La semaine suivante le pere fut enterre. Johannes suivait le cercueil, il ne pourrait plus jamais voir ce bon pere qui l'aimait tant, il entendait les pelletees de terre tomber sur la biere dont il n'apercevait plus qu'un dernier coin, a la pelletee suivante elle avait entierement disparu, il lui sembla que son coeur allait se briser tant il avait de chagrin. Autour de lui on chantait un cantique si beau que les yeux de Johannes se mouillerent encore de larmes. Il pleura et cela lui fit du bien. Le soleil brillait sur les arbres verdoyants comme s'il voulait lui dire:

– Ne sois pas si triste, Johannes, vois comme le ciel bleu est beau, c'est la-haut qu'est ton pere et il prie le Bon Dieu que tout aille toujours bien pour toi.

«Je serai toujours bon! pensa Johannes, afin de monter au ciel aupres de mon pere, quelle joie ce sera de nous revoir.

Johannes se representait cette felicite si nettement qu'il en souriait.

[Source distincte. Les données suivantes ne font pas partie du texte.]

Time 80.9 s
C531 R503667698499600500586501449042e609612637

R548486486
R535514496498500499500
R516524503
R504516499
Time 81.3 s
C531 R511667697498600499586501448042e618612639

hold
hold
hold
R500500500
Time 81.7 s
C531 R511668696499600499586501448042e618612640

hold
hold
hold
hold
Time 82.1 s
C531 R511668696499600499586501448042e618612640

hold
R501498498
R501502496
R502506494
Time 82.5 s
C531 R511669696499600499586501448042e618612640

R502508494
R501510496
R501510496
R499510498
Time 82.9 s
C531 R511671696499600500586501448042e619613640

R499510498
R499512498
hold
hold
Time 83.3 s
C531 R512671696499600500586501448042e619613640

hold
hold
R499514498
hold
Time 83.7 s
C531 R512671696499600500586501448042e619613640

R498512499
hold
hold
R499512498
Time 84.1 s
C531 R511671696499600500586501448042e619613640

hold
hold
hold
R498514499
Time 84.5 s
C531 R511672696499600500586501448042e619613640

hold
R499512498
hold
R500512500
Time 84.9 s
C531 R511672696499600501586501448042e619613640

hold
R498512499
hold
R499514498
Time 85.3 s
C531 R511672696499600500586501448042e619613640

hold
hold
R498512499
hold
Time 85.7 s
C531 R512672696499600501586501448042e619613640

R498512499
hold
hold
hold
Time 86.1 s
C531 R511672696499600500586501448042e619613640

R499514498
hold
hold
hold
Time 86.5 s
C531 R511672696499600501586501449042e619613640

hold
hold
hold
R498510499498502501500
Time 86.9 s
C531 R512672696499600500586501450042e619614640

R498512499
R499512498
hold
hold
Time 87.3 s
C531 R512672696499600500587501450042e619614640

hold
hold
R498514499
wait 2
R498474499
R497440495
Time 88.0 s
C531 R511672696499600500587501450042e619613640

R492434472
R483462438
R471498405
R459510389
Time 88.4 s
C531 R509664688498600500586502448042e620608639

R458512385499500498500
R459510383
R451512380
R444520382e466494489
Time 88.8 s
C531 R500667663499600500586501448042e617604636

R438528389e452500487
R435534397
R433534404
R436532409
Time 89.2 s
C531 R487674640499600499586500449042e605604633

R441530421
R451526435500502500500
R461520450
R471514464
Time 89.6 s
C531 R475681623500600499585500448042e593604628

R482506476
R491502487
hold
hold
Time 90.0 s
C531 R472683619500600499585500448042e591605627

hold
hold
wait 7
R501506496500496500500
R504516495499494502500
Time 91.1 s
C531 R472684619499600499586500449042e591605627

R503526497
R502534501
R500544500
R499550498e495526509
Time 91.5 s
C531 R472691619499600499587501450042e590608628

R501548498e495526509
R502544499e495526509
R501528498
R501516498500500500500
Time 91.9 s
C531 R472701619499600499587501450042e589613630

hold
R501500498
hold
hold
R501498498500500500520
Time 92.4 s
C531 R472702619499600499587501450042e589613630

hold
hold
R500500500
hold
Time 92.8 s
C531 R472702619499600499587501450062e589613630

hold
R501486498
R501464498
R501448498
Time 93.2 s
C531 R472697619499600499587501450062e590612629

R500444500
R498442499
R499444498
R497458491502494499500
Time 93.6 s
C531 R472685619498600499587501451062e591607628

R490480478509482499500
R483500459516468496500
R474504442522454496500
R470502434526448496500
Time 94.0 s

Dans les marronniers les oiseaux gazouillaient. Quiqui! Quiqui! Ils etaient gais quoique ayant assiste a l'enterrement parce qu'ils savaient bien que le mort etait maintenant la-haut dans le ciel, qu'il avait des ailes bien plus belles et plus grandes que les leurs et qu'il etait un bienheureux pour avoir toujours vecu dans le bien-et les petits oiseaux s'en rejouissaient. Johannes les vit quitter les arbres a tire-d'aile et s'en aller dans le vaste monde, il eut une grande envie de s'envoler avec eux. Mais auparavant il tailla une grande croix de bois pour la placer sur la tombe et quand vers le soir il l'y apporta, la tombe avait ete sablee et plantee de fleurs par des etrangers qui avaient voulu marquer ainsi leur attachement a son cher pere qui n'etait plus.

De bonne heure le lendemain Johannes fit son petit baluchon, cacha dans sa ceinture tout son heritage-une cinquantaine de riksdalers et quelques skillings d'argent-avec cela il voulait parcourir le monde. Mais il se rendit d'abord au cimetiere et devant la tombe de son pere recita son Pater et dit:

– Au revoir, mon pere bien-aime! Je te promets d'etre toujours un homme de devoir, ainsi tu peux prier le Bon Dieu que tout aille bien pour moi.

Dans la campagne ou marchait Johannes, les fleurs dressaient leurs tetes fraiches et gracieuses que la brise caressait. Elles semblaient dire au jeune homme:

– Sois le bienvenu dans la verdure de la campagne. N'est-ce pas joli, ici?

Sur la route, Johannes se retourna pour voir encore une fois la vieille eglise ou, petit enfant, il avait ete baptise, ou chaque dimanche avec son pere il avait chante des psaumes et alors, tout en haut dans les ajours du clocher, il apercut le petit genie de l'eglise coiffe de son bonnet rouge pointu. Il s'abritait les yeux du soleil avec son bras replie. Johannes lui fit un signe d'adieu et le petit genie agita son bonnet rouge, mit la main sur son coeur et lui envoya de ses doigts mille baisers.